Freitag, 19. April, 2024

Weshalb KGB und Stasi die Revolution verschliefen

Von Leonid Mletschin

Die sowjetischen Diplomaten und Aufklärer in Berlin unterschätzten am 9. November 1989 die Bedeutung der Pressekonferenz des Mitglieds des Politbüros und Ersten Sekretärs der Partei-Bezirksleitung der Hauptstadt Berlin, Günter Schabowski. Auch als die Ostdeutschen zu den Grenzkontrollstellen strömten, die die Stadt trennten, schlug niemand Alarm. Der Präsident der UdSSR Michail Gorbatschow erfuhr vom Fall der Berliner Mauer erst am nächsten Morgen. Aber noch immer sah niemand, dass das sozialistische Deutschland bald verschwinden würde.

Dabei hatte es doch keinen Lebensbereich in der DDR gegeben, den die sowjetische Aufklärung nicht beobachtet hätte. Jahrzehntelang hatte der in Ostdeutschland operierende Apparat eine Unmenge von Informationen nach Moskau gemeldet, selbst kleinliche Intrigen innerhalb des Politbüros des ZK der SED. Täglich um sechs Uhr morgens kabelten Moskaus Spione Berichte über die Lage in Berlin via HF-Regierungsleitung nach Moskau.

Weshalb konnte die sowjetische Aufklärung, der in Ostdeutschland doch alle operativen Möglichkeiten offenstanden, den baldigen Zusammenbruch der DDR nicht vorhersagen?

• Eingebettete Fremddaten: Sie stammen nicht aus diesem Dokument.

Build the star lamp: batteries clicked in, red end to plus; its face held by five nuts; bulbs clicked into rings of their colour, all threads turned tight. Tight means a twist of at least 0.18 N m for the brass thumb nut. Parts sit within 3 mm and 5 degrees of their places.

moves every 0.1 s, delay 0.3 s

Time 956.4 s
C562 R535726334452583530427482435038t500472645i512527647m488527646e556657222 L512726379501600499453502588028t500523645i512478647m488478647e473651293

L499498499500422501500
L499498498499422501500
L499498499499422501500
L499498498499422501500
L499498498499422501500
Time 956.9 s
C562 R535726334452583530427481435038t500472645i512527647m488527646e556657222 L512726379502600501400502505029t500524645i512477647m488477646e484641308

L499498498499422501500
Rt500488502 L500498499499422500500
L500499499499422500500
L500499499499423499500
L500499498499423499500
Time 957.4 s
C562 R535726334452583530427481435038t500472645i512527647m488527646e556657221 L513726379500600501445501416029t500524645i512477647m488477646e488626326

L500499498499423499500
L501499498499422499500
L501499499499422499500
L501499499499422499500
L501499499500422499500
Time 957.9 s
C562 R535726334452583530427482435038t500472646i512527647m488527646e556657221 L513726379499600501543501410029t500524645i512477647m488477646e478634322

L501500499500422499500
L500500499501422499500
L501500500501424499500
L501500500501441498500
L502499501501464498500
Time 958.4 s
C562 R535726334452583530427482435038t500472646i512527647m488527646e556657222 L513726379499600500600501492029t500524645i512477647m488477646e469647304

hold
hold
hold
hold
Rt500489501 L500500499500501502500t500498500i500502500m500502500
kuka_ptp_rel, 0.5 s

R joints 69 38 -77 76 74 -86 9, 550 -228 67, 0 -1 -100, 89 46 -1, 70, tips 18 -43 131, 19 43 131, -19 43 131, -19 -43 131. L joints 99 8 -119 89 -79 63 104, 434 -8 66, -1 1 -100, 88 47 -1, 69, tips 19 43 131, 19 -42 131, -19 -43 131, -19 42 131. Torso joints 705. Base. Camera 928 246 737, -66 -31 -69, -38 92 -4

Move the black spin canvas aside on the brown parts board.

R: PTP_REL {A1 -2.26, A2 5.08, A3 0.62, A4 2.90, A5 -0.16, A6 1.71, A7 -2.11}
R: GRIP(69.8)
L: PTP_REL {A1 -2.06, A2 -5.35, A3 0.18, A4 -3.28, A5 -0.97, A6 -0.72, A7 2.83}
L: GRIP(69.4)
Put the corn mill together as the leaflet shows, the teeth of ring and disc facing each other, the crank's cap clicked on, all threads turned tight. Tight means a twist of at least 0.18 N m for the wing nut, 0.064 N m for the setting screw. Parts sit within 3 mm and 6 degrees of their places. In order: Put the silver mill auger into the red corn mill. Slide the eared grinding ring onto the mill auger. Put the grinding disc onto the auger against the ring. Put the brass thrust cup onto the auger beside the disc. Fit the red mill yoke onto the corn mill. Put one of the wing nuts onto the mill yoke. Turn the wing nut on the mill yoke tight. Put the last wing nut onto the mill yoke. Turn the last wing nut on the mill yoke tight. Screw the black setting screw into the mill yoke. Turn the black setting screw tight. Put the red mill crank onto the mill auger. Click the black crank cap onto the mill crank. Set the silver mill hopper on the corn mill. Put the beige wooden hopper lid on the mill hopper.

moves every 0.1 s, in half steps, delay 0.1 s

Die KGB-Vertretung in der DDR war der größte Apparat der Staatssicherheit im Ausland. Dort stand schließlich die Gruppe der sowjetischen Streitkräfte und sie musste, im professionellen Sprachgebrauch, „betreut“ werden, es galt dafür zu sorgen, dass die Offiziere der UdSSR nicht angeworben wurden und nicht in den Westen flüchten konnten. Außerdem nutzten die Aufklärer die DDR als Ausgangspunkt für die Infiltration der Nato und das Anwerben von Amerikanern auf dem Gebiet Westdeutschlands. Eine weitere Aufgabe bestand in der Beschaffung von Informationen über das Verhalten der Freunde, der Ostdeutschen.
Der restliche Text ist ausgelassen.